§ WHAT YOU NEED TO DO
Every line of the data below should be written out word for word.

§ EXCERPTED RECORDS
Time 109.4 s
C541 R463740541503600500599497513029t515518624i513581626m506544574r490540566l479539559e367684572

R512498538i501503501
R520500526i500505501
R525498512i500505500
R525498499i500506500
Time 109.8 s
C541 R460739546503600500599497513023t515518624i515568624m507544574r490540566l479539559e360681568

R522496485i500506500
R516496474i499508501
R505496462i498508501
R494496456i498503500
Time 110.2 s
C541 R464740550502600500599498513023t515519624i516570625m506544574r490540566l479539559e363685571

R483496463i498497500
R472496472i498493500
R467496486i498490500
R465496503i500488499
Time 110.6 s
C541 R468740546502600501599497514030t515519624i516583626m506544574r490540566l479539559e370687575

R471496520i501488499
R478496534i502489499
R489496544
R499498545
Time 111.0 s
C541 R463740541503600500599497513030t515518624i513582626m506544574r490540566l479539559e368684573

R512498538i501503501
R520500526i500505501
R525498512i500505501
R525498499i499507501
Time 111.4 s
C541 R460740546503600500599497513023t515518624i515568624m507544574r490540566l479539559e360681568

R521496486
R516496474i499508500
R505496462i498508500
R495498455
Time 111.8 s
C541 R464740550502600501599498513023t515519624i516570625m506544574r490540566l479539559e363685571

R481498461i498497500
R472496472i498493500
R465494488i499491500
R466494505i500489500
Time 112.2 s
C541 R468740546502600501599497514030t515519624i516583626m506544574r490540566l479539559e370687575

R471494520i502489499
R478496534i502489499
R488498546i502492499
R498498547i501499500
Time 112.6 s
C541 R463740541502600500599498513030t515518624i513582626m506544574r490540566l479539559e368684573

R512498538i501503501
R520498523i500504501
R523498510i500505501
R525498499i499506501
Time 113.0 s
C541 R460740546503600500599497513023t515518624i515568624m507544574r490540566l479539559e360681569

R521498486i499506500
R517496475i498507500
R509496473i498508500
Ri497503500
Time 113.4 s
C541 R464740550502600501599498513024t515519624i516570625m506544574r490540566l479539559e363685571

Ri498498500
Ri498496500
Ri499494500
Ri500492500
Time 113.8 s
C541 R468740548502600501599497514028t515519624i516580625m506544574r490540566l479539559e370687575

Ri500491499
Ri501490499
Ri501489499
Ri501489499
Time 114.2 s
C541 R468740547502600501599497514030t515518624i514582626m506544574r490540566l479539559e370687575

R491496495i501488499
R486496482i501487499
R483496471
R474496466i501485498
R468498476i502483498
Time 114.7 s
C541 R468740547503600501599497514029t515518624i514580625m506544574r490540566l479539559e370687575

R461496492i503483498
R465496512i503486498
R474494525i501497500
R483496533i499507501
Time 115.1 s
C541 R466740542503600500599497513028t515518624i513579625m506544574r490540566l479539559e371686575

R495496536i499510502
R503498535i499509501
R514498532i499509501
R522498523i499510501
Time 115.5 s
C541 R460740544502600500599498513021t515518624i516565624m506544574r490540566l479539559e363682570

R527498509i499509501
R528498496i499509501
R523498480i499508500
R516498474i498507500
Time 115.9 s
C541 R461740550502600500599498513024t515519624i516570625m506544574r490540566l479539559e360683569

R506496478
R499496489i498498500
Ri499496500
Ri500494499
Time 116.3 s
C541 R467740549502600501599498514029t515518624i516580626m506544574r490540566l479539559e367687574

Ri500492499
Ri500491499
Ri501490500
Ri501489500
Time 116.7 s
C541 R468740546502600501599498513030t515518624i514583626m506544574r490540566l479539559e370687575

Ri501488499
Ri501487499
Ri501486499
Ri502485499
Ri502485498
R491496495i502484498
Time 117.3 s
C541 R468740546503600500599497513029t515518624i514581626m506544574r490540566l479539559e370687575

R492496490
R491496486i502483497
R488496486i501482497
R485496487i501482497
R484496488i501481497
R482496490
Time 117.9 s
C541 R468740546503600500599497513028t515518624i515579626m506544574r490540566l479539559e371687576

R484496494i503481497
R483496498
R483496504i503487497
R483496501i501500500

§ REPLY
Time 109.4 s
C541 R463740541503600500599497513029t515518624i513581626m506544574r490540566l479539559e367684572

R512498538i501503501
R520500526i500505501
R525498512i500505500
R525498499i500506500
Time 109.8 s
C541 R460739546503600500599497513023t515518624i515568624m507544574r490540566l479539559e360681568

R522496485i500506500
R516496474i499508501
R505496462i498508501
R494496456i498503500
Time 110.2 s
C541 R464740550502600500599498513023t515519624i516570625m506544574r490540566l479539559e363685571

R483496463i498497500
R472496472i498493500
R467496486i498490500
R465496503i500488499
Time 110.6 s
C541 R468740546502600501599497514030t515519624i516583626m506544574r490540566l479539559e370687575

R471496520i501488499
R478496534i502489499
R489496544
R499498545
Time 111.0 s
C541 R463740541503600500599497513030t515518624i513582626m506544574r490540566l479539559e368684573

R512498538i501503501
R520500526i500505501
R525498512i500505501
R525498499i499507501
Time 111.4 s
C541 R460740546503600500599497513023t515518624i515568624m507544574r490540566l479539559e360681568

R521496486
R516496474i499508500
R505496462i498508500
R495498455
Time 111.8 s
C541 R464740550502600501599498513023t515519624i516570625m506544574r490540566l479539559e363685571

R481498461i498497500
R472496472i498493500
R465494488i499491500
R466494505i500489500
Time 112.2 s
C541 R468740546502600501599497514030t515519624i516583626m506544574r490540566l479539559e370687575

R471494520i502489499
R478496534i502489499
R488498546i502492499
R498498547i501499500
Time 112.6 s
C541 R463740541502600500599498513030t515518624i513582626m506544574r490540566l479539559e368684573

R512498538i501503501
R520498523i500504501
R523498510i500505501
R525498499i499506501
Time 113.0 s
C541 R460740546503600500599497513023t515518624i515568624m507544574r490540566l479539559e360681569

R521498486i499506500
R517496475i498507500
R509496473i498508500
Ri497503500
Time 113.4 s
C541 R464740550502600501599498513024t515519624i516570625m506544574r490540566l479539559e363685571

Ri498498500
Ri498496500
Ri499494500
Ri500492500
Time 113.8 s
C541 R468740548502600501599497514028t515519624i516580625m506544574r490540566l479539559e370687575

Ri500491499
Ri501490499
Ri501489499
Ri501489499
Time 114.2 s
C541 R468740547502600501599497514030t515518624i514582626m506544574r490540566l479539559e370687575

R491496495i501488499
R486496482i501487499
R483496471
R474496466i501485498
R468498476i502483498
Time 114.7 s
C541 R468740547503600501599497514029t515518624i514580625m506544574r490540566l479539559e370687575

R461496492i503483498
R465496512i503486498
R474494525i501497500
R483496533i499507501
Time 115.1 s
C541 R466740542503600500599497513028t515518624i513579625m506544574r490540566l479539559e371686575

R495496536i499510502
R503498535i499509501
R514498532i499509501
R522498523i499510501
Time 115.5 s
C541 R460740544502600500599498513021t515518624i516565624m506544574r490540566l479539559e363682570

R527498509i499509501
R528498496i499509501
R523498480i499508500
R516498474i498507500
Time 115.9 s
C541 R461740550502600500599498513024t515519624i516570625m506544574r490540566l479539559e360683569

R506496478
R499496489i498498500
Ri499496500
Ri500494499
Time 116.3 s
C541 R467740549502600501599498514029t515518624i516580626m506544574r490540566l479539559e367687574

Ri500492499
Ri500491499
Ri501490500
Ri501489500
Time 116.7 s
C541 R468740546502600501599498513030t515518624i514583626m506544574r490540566l479539559e370687575

Ri501488499
Ri501487499
Ri501486499
Ri502485499
Ri502485498
R491496495i502484498
Time 117.3 s
C541 R468740546503600500599497513029t515518624i514581626m506544574r490540566l479539559e370687575

R492496490
R491496486i502483497
R488496486i501482497
R485496487i501482497
R484496488i501481497
R482496490
Time 117.9 s
C541 R468740546503600500599497513028t515518624i515579626m506544574r490540566l479539559e371687576

R484496494i503481497
R483496498
R483496504i503487497
R483496501i501500500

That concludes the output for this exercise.